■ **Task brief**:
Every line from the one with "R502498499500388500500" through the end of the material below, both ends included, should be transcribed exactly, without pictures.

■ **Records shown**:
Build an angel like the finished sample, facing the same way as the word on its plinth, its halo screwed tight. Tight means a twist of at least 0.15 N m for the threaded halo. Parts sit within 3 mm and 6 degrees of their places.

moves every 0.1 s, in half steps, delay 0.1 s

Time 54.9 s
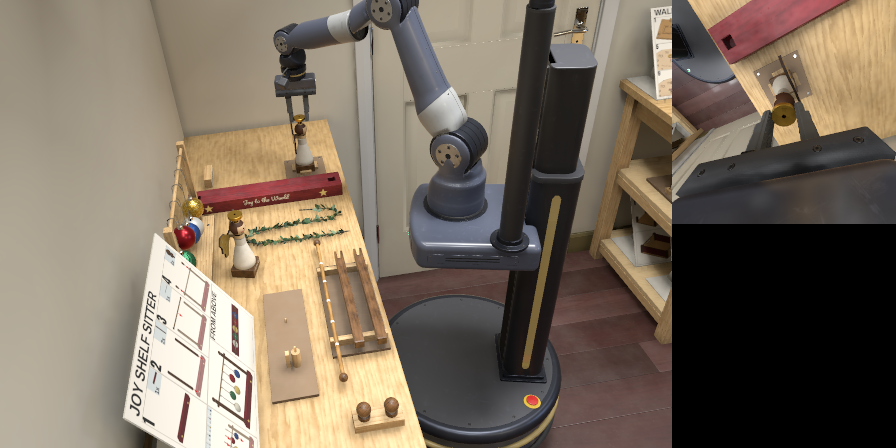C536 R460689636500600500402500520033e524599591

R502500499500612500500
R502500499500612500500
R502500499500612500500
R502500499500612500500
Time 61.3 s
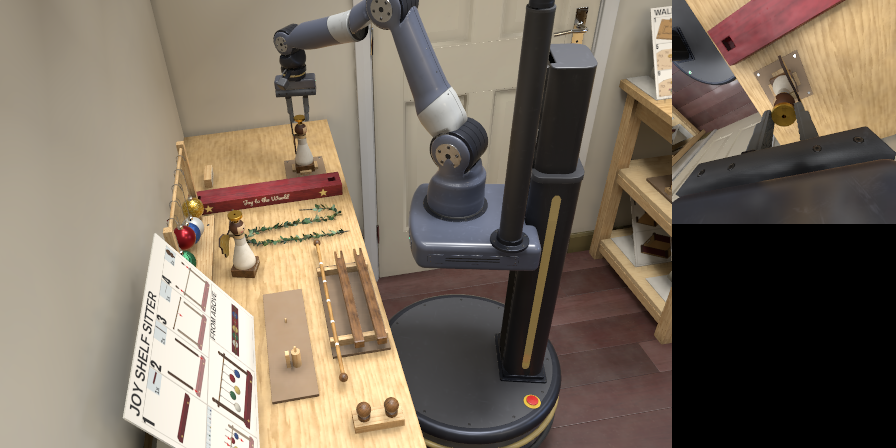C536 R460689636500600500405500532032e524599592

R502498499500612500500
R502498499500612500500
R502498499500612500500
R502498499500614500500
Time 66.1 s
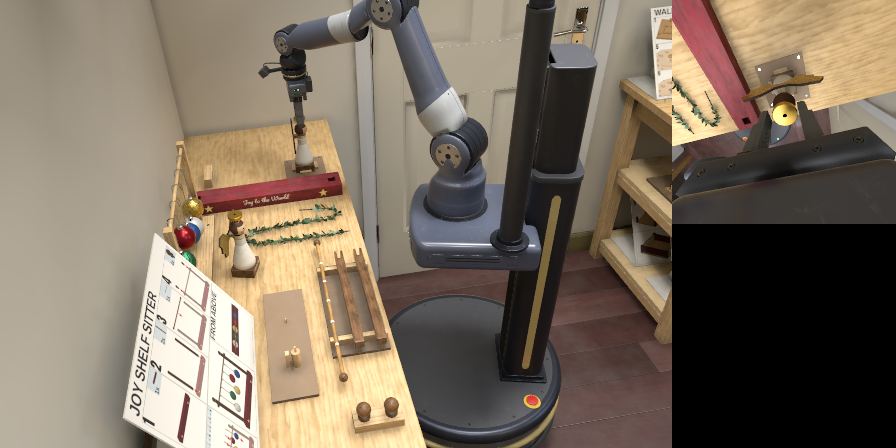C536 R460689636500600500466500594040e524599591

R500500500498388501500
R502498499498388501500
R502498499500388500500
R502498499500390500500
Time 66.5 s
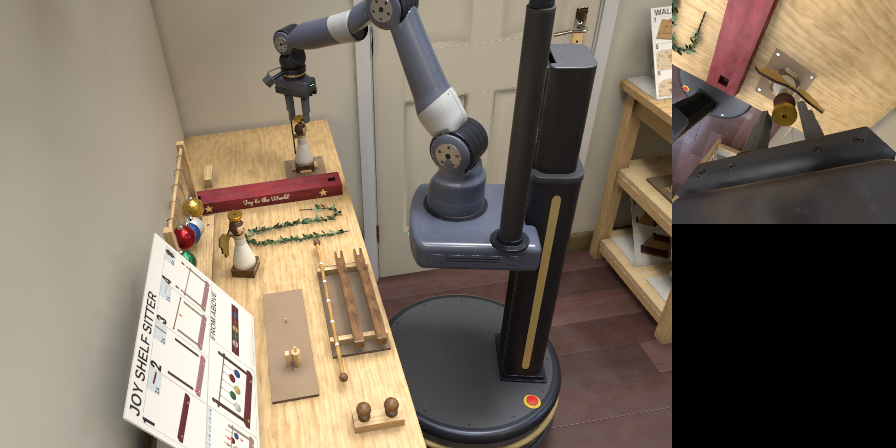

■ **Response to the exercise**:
R502498499500388500500
R502498499500390500500
Time 66.5 s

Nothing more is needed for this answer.